Wilson v. Derrwaldt

Mb. Justice Adams

delivered the opinion of the court.

The sole contention of appellant is that the court erred in dismissing the bill while a demurrer was pending. The difficulty with this contention is, that the demurrer was not pending.

Appellee, by moving for leave to withdraw his demurrer and file an answer, which leave ivas granted, waived his demurrer and submitted to answer. Thereafter, the demurrer was not pending. This being the sole contention argued by appellant’s counsel, all other objections may be deemed waived. Keyes v. Kimmel, 186 Ill. 109; Gordon v. Commissioners, etc., 169 Ib. 510; Interstate B’g, etc., Ass’n, v. Ayres, 71 Ill. App. 529, 541.

The bill, however, was properly dismissed. Ho default had been taken and it was a matter resting in the discretion of the court, whether the court would require evidence in support of the bill. Valkenburg v. Trustees, etc., 66 Ill. 103; Hoffman v. Schoyer, 143 Ib. 598, 621.

It appears from the certificate which appellant has brought up that there was an agreement between the solicitors for the parties, acceded to by the court, that there should be a hearing on the bill on evidence to be produced. When the cause was called for hearing, appellant produced no evidence. The bill is fatally defective. It avers a judgment recovered before a justice June 5, 1900, and that September 1,1894, appellee conveyed to Wilhelmine Derrwaldt, by warranty deed, the premises described in the bill; that Wilhelmine Derrwaldt is dead; that said pretended conveyance was not real, but a fiction and device to enable appellee to hold and enjoy said premises free and clear from any claim or lien of his creditors. Who Wilhelmine Derrwaldt was, or what relation, if any, she bore to appellee, is not disclosed; neither is it averred who her heirs are.

It is not averred that there was not a good or valid consideration for the conveyance to Wilhelmine, nor that appellee had amr creditor at the time of the conveyance. ' The allegation that the conveyance was not real, but a mere fiction and device, is a mere conclusion of the pleader. Ho facts are averred from which such conclusion can be deduced. As between appellee and Wilhelmine, the conveyance was effective to convey the title, and she having died, her heirs were necessary parties. If there was a valid consideration for the conveyance, which the bill does not deny, the conveyance was valid as against all the world; or, if appellee was not in debt at the time of the conveyance, and it is not averred that he was, the conveyance was valid. The bill was properly dismissed. Howell v. Foster, 122 Ill. 276; Atkins v. Billings, 72 Ib. 597.

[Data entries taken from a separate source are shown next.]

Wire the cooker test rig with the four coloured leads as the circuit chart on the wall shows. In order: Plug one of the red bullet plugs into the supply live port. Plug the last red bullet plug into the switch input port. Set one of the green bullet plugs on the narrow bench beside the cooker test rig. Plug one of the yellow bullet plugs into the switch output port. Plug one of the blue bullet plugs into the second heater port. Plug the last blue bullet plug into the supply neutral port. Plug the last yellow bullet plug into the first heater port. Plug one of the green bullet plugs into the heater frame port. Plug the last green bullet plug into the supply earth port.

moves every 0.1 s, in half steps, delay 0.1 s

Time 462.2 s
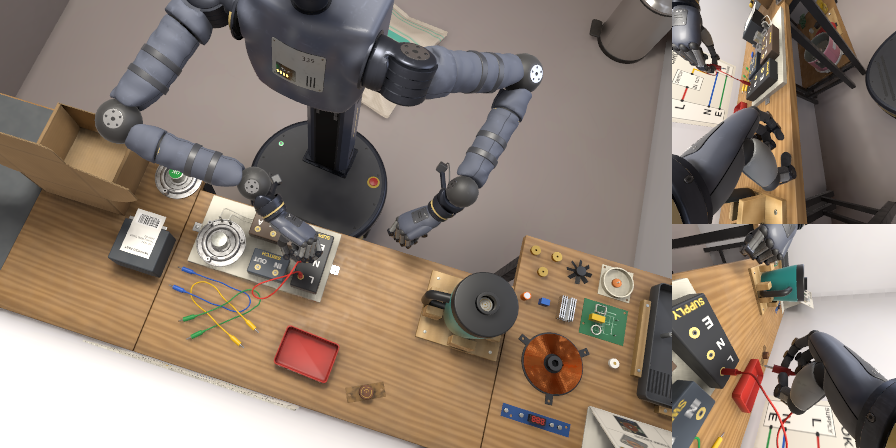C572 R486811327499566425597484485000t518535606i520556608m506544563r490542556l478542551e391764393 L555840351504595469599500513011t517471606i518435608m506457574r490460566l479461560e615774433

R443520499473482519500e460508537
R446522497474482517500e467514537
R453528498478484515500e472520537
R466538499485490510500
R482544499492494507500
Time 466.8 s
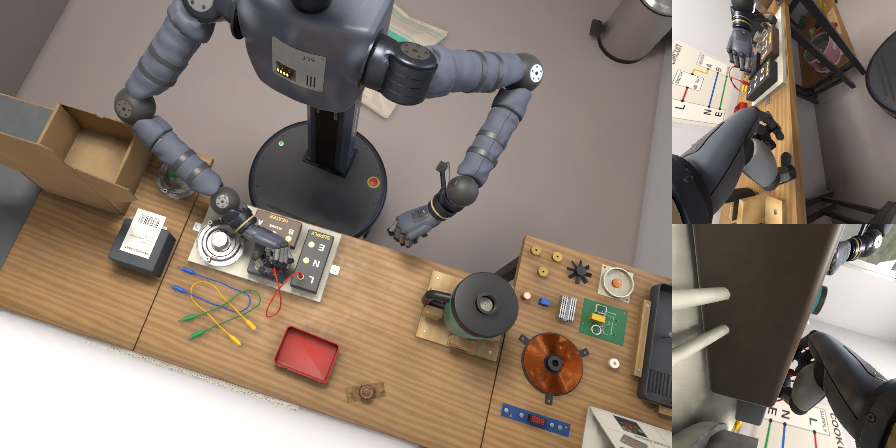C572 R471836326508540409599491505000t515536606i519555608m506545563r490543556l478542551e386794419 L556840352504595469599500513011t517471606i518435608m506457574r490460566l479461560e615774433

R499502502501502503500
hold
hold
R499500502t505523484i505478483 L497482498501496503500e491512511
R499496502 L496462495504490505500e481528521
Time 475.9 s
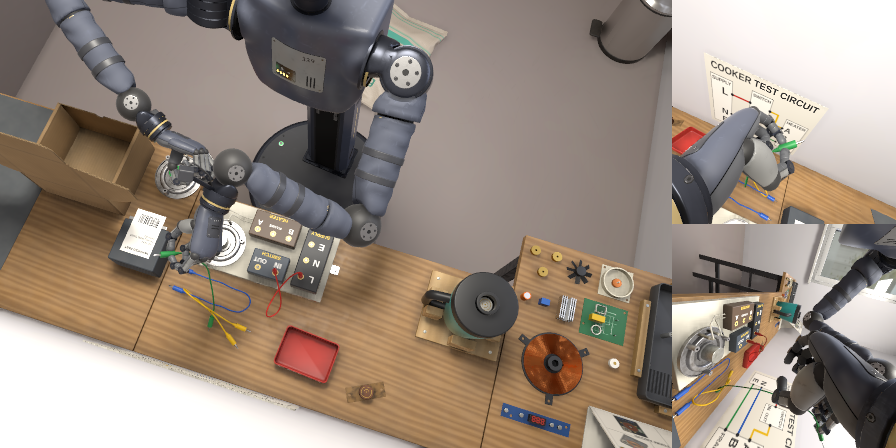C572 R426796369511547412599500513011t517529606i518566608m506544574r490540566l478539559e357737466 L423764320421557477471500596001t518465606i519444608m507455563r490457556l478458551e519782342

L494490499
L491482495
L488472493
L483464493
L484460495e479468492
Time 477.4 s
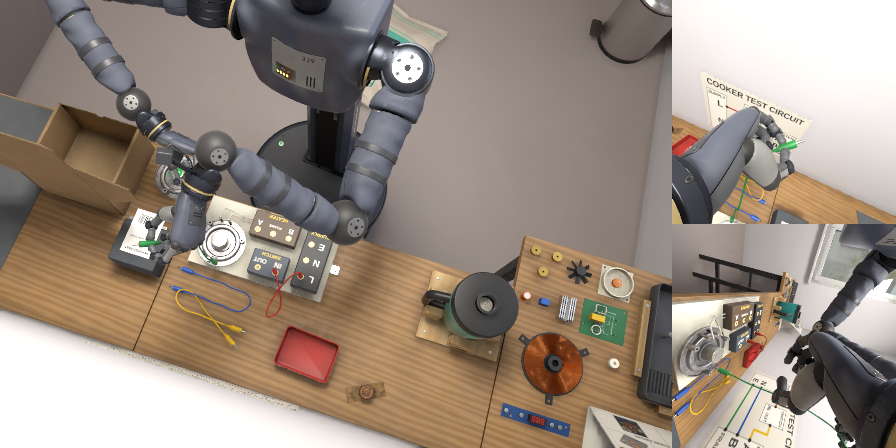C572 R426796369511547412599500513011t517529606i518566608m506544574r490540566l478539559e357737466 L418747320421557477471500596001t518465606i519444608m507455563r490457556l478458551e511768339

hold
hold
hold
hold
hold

A bill may be dismissed for want of equity appearing on the face of the bill, at the hearing. Chicago Pub. Stock Exchange v. McClaughry, 148 Ill. 372, 382.

In the present case the bill being fatally defective, and also the appellant omitting to produce any evidence in support of it when required so to do, and no motion having been made for leave to amend it, the court did not err in dismissing it. The decree will be affirmed.